Within Blizzard, developers on the game expressed their own sadness about the state of Heroes of the Storm, but spun the news as positively as possible. Kaéo Milker, the game’s production director, posted a lengthy statement on the game’s Battle.net forums. Here’s a portion of Milker’s post:

I’m sad because I love this team and this game that we’ve built together, with all of you, and this past year has been such a great one for Heroes of the Storm. The HGC had its best year yet and I was so looking forward to the 2019 season. On the game side, we’ve had a steady stream of some of the most sought-after heroes, amazing themed events, and impactful reworks. We also made meaningful progress on improving core systems and features across the game. We truly hit our stride in 2018, so I’m disappointed that some of the exciting plans we had for 2019 will have to change.

But all is not lost. The team that remains dedicated to Heroes of the Storm is a veritable Who’s Who of developers who have been driving every facet of the game from the very beginning—from people you know and have seen speak publicly about the game for years, to those who have poured their hearts into it from behind the scenes. In short, we’re continuing to develop the game with an incredible team that has the experience and passion required to support Heroes of the Storm well into the future.

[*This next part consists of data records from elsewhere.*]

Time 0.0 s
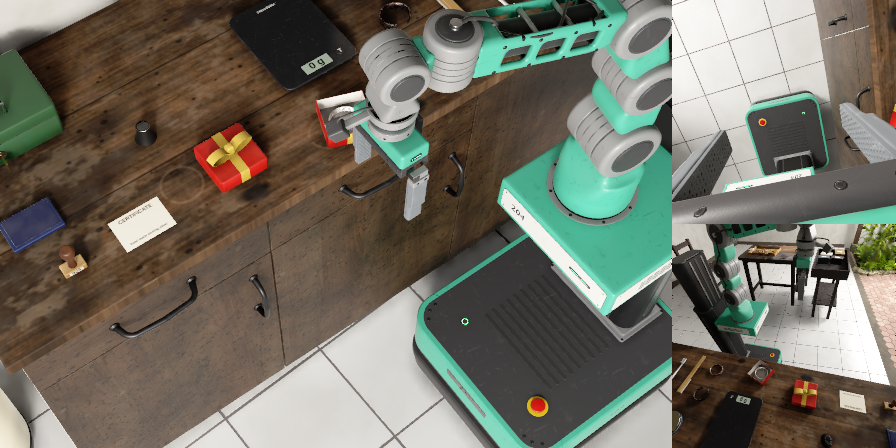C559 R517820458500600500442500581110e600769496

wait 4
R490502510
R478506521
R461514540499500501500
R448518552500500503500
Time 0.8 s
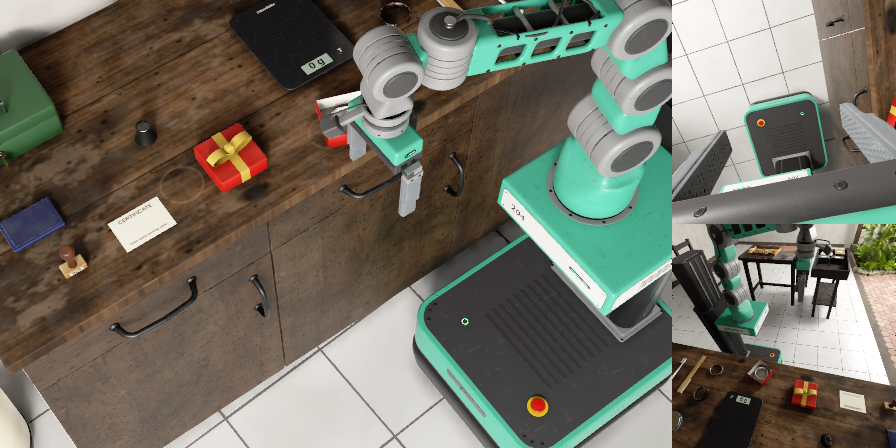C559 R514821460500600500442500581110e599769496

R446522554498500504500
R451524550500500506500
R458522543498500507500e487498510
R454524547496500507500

The Heroes of the Storm team and I also have a unique opportunity to rethink things and reprioritize. Because now more than ever, our charge is to focus on taking care of you, our players, and to channel all our energy into keeping the game dynamic and fun. This means we’re still committed to regular hero reworks, themed events, and even new heroes. We’re setting our sights on the new goals and timelines for what we want to do with the game from here on out and we’re eager to share those plans as soon as they’re finalized.

So, I’m also excited. I’m excited for my teammates to bring their hard-won experience from making this game to the other teams at Blizzard to help their games be even better. And I’m especially excited for Heroes of the Storm to continue evolving with a renewed focus and purity of purpose.